La ayudante negó con la cabeza,

no.

—¿No ha vivido nunca en el norte del estado de Nueva York?

—¿En el norte del estado de Nueva York? ¿Por… por qué lo pregunta?

—¿Por qué cree que lo puedo preguntar, Sabbath?

—No… no estoy segura.

—No es que sea un lingüista experto, desde luego que no. Pero, a pesar de mi inexperiencia, mi oído detecta ciertos acentos regionales, como el del norte de Nueva York. Muy hacia el norte y el oeste del estado, cerca del lago Ontario. Usted ha vivido allí… durante mucho tiempo.

—Bueno, no lo recuerdo con exactitud, pero… quizá, después de Ephrata mi padre nos llevó a algún otro sitio, quizá al norte de Nueva York, hasta que…

—No suena usted como si hubiera vivido mucho tiempo en Florida.

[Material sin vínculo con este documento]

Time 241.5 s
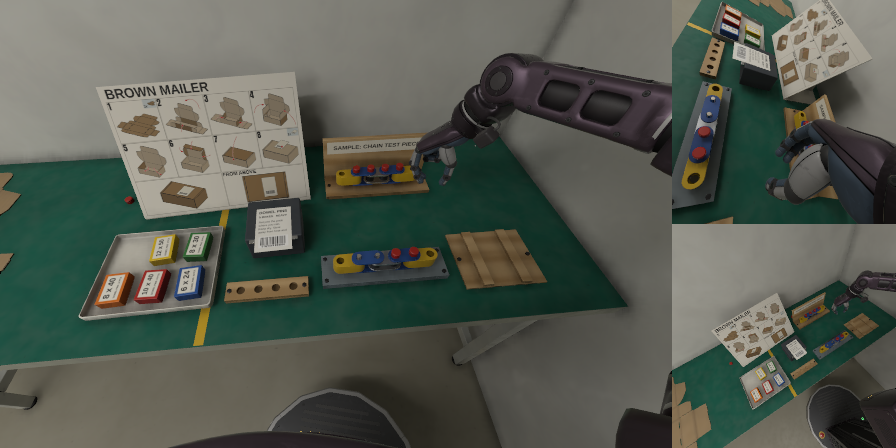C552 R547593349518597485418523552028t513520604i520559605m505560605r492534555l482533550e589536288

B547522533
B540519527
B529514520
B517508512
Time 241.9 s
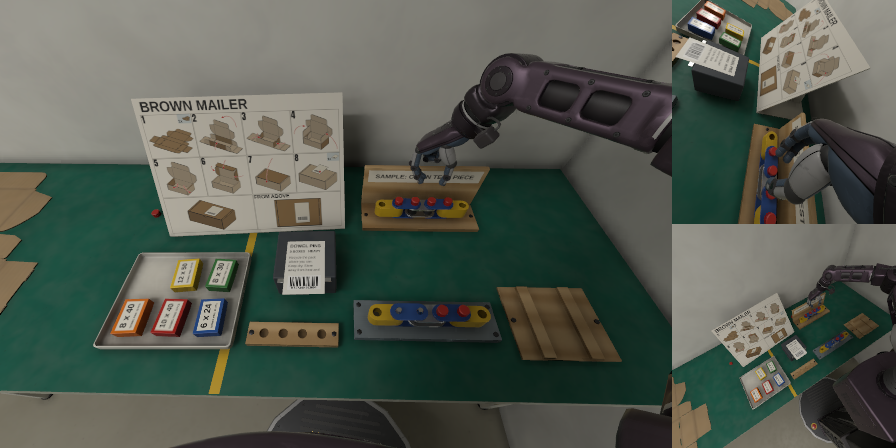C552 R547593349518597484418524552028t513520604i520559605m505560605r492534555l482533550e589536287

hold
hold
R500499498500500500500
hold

Quizás ha olvidado las fechas exactas.

Desconcertado, el investigador leyó de nuevo la carta de solicitud de Sabbath McSwain, de un solo párrafo, muy breve, en una hoja con el membrete «Mujeres Sin Fronteras Temple Park, Florida», en el que se explicaba que la solicitante quería trabajar como ayudante del doctor Hinton y que la recomendaba Chantelle Ríos.

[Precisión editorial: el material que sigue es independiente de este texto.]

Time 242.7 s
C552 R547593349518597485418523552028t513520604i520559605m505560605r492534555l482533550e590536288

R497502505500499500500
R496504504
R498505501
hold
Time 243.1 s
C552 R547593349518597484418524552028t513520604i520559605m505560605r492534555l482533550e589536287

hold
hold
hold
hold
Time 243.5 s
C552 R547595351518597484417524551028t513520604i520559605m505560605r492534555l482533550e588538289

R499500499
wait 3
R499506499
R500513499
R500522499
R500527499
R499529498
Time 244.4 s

Iba acompañada por la carta de recomendación de la susodicha, con desmesurados elogios para «mi hermana y amiga Sabbath McSwain». Con gran amabilidad, aunque no del todo con exactitud, Chantelle indicaba que Sabbath había trabajado como «técnico» en su laboratorio de Psicología de la universidad y que había ayudado, en Mujeres Sin Fronteras, en tareas administrativas «cruciales»; Sabbath McSwain era una trabajadora «entusiasta, incansable, idealista y cien por cien responsable» y el doctor Hinton no se arrepentiría si la contrataba para un puesto tan «delicado y confidencial».

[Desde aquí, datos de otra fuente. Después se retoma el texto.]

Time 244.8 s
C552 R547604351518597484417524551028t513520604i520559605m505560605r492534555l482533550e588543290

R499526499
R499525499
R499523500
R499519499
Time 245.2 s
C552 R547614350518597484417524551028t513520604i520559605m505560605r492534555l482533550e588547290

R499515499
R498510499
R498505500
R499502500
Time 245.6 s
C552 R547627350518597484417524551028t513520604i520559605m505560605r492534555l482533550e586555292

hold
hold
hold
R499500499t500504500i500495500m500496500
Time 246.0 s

Junto con la carta había además una lista de los empleos, insignificantes y mal pagados, de Sabbath —dependienta, pinche, etcétera— y dos páginas grapadas de fotocopias de cursos y calificaciones expedidas por el secretario de la Universidad Estatal de Florida en Temple Park.

Aunque ligeramente borrosas en las fotocopias, todas las notas eran sobresalientes concedidos a «Sabbath McSwain, Instituto de Educación para Adultos».

El investigador examinó el expediente académico como si existiera la posibilidad de que fueran documentos falsificados.

Pero

no lo eran.

—No tiene usted una licenciatura, según concluyo.

La violenta ola de emoción se apoderó una vez más de la candidata, una sensación como de náusea embravecida. Confió en que la venita azul en la sien derecha no le latiera de manera visible.